Regionalism and Ecohorror

Deadline: 12/02/2022
Contact: Carter Soles, SUNY Brockport English Department
Email: csoles@brockport.edu
Phone: (585)615-0913

Panel proposed at the 2023 ASLE + AESS Conference: “Reclaiming the Commons”

July 9-12, 2023 in Portland, Oregon

On the topic of regional literature, authors Sherrie A. Inness and Diana Royer write, “[W]e find our subjectivities profoundly influenced by our locatedness” (6) – that our personal relationships with land and place are inherently connected to the discourses of socio-cultural conflicts and tensions which emerge from these defined regional spaces. Through the lens of ecohorror, we aim to examine literary and visual representations of regional identity-making as they intersect with (and are informed by) the uncertainties and fears specific to their locality.

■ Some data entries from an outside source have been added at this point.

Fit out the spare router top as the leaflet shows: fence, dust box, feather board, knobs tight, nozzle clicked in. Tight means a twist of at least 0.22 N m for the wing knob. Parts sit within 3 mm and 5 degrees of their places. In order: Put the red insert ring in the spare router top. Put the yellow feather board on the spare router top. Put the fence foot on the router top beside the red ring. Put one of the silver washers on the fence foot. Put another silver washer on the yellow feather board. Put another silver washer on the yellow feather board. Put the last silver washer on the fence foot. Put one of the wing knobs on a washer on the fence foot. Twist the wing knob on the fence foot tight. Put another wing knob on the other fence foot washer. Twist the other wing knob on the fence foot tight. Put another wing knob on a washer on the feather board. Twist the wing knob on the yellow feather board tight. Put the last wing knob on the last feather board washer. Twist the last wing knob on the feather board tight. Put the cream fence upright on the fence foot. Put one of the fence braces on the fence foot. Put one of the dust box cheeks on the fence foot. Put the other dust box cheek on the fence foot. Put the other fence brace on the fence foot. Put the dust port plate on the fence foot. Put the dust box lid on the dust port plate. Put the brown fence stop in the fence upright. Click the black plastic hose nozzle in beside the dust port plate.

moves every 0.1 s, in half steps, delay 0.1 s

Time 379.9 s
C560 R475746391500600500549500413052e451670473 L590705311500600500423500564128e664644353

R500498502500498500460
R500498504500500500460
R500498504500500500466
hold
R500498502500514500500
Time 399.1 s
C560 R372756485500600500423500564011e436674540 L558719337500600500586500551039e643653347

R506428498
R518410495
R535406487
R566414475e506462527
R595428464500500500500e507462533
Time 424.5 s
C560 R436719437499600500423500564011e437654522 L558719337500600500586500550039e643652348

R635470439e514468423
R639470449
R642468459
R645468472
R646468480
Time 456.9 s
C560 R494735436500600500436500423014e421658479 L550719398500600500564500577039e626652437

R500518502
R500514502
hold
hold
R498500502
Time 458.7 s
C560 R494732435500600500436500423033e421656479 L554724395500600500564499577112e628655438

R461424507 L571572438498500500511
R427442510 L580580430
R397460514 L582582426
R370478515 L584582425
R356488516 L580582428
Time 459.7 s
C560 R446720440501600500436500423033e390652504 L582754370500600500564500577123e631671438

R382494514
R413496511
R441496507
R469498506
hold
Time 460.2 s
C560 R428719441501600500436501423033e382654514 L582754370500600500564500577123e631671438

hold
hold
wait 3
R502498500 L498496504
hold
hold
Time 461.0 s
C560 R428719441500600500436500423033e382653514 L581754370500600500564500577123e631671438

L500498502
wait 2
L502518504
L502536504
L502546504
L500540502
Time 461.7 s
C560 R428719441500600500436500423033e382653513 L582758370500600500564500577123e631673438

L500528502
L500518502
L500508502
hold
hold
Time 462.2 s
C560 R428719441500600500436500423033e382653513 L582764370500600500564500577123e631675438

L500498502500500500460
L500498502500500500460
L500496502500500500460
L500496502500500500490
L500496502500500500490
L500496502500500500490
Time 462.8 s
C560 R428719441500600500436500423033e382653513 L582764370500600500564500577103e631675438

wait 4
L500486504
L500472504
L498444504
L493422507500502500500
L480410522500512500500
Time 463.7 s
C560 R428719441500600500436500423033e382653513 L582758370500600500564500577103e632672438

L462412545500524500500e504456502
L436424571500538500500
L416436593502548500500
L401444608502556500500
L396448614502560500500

What new offshoots in comparative regionalism can we explore with the filter of ecohorror as a mode of interrogation? When and how does horror manifest and diverge across contradistinctive regionalities? How do we understand representations of regionalism as decentralizing to the “dominant culture,” and where does (eco-)horror find its roots in playing out anxieties associated with regionalized landscape and environment?

The proposed roundtable will draw upon a range of various regional representations in literature, visual media, cultural artifacts, and/or geographies to think about the ways in which regionalist interpretations of landscape, boundary, and space contribute to the development and evolution of geographically distinct anxieties and horrors in global culture. Our panel seeks to respond to the question: What role do fear and (eco-)horror play in connecting isolated geographical and cultural spheres in order to bring them together and create an archipelago of knowledge helpful to us in (re-)constructing the commons in the global Anthropocene?

We invite 200-word proposals for 10-minute presentations in roundtable format.